L’interception de 1,9 million de dollars américains à l’aéroport international de N’djili n’est pas un simple fait divers financier. Elle agit plutôt comme un révélateur brutal d’un dysfonctionnement structurel et institutionnel de la République démocratique du Congo. La réaction rapide des autorités, incarnée par le ministre d’État Guillaume Ngefa et le procureur général Firmin Mvonde, marque une volonté affichée de fermeté. Mais au-delà de cette séquence judiciaire, une question essentielle demeure : que nous dit réellement cette affaire sur l’état du système ?
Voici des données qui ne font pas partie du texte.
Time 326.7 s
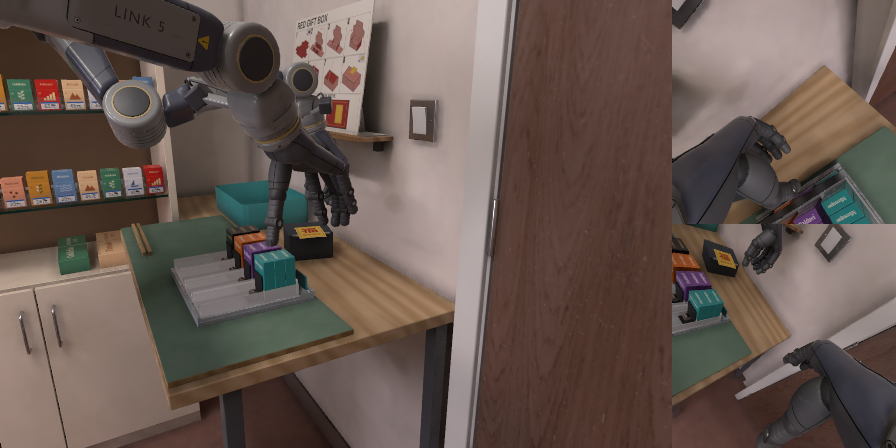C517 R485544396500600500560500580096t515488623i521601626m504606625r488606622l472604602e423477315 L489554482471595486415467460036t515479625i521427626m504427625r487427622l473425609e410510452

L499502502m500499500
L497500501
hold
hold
Une réponse judiciaire nécessaire, mais insuffisante
La mise sous scellés des fonds, leur consignation à la Banque centrale et l’ouverture d’une enquête approfondie sont des exigences indispensables. Elles traduisent un réflexe d’État face à une situation potentiellement grave : transport illicite de capitaux, blanchiment, corruption ou financement d’activités illégales.
Cependant, cette réponse, aussi rigoureuse soit-elle, intervient en aval. Elle traite les conséquences visibles, sans nécessairement s’attaquer aux racines profondes du problème. Car transporter près de deux millions de dollars en liquide à travers un aéroport international ne relève pas d’une simple imprudence individuelle : c’est le signe d’un environnement où de telles pratiques restent possibles, voire tolérées dans certaines sphères.
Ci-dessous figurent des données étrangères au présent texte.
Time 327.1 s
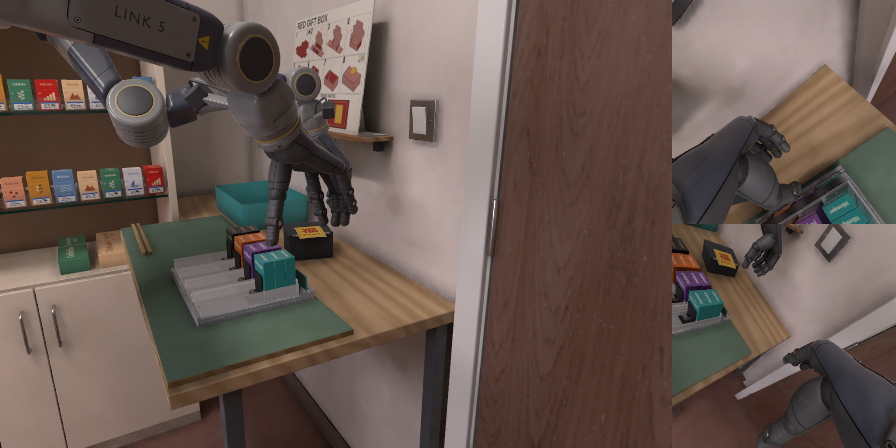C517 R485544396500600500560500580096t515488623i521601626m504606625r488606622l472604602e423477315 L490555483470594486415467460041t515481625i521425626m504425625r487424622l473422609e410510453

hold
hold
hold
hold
L’économie du cash : une vulnérabilité persistante
En RDC, comme dans de nombreuses économies fragiles, la prédominance du cash constitue une faille majeure. Elle facilite les transactions opaques, contourne les circuits bancaires et complique la traçabilité des flux financiers. Dans ce contexte, les aéroports deviennent des points de passage stratégiques pour des capitaux dont l’origine et la destination échappent souvent à tout contrôle.

L’affaire de N’djili met ainsi en lumière les limites des mécanismes de surveillance financière. Comment une telle somme a-t-elle pu être mobilisée, transportée et presque exportée sans alerte préalable ? La question pointe vers des lacunes dans la coordination entre services douaniers, autorités monétaires et organes de renseignement financier.
Un problème de gouvernance et de confiance
Au cœur de cette affaire se trouve également une problématique de confiance. Lorsque les acteurs économiques privilégient le liquide, c’est souvent parce qu’ils doutent des institutions : instabilité bancaire, crainte de saisies arbitraires, fiscalité jugée imprévisible ou corruption endémique.
Dans ce contexte, le recours au cash devient une stratégie de contournement. Mais cette stratégie alimente en retour un cercle vicieux : elle affaiblit les institutions financières, réduit les recettes fiscales de l’État et entretient un climat d’opacité propice aux dérives.
L’impératif d’une réforme en profondeur
Si l’enquête annoncée devra établir les responsabilités individuelles, elle ne saurait suffire à elle seule. L’enjeu est plus large : il concerne la réforme du système dans son ensemble.
Cela passe par :
• le renforcement des mécanismes de lutte contre le blanchiment d’argent ;
• la modernisation et la digitalisation des services financiers ;
• une meilleure coordination entre institutions de contrôle ;
• et surtout, une volonté politique constante de lutter contre l’impunité.
Sans ces transformations, d’autres « affaires N’djili » continueront d’émerger, chacune traitée comme un cas isolé, alors qu’elles relèvent d’une même matrice.
Un test pour la crédibilité de l’État
L’interception des 1,9 million USD constitue, en définitive, un test. Un test pour la crédibilité de l’appareil judiciaire, appelé à démontrer son indépendance et son efficacité. Un test pour l’exécutif, sommé de transformer une réaction ponctuelle en politique publique cohérente. Et un test pour l’État lui-même, confronté à la nécessité de restaurer la confiance.
Car au-delà des chiffres et des procédures, c’est bien la question de la gouvernance qui est posée. Et tant que cette question restera sans réponse structurelle, les valises de billets continueront de circuler discrètement, mais sûrement.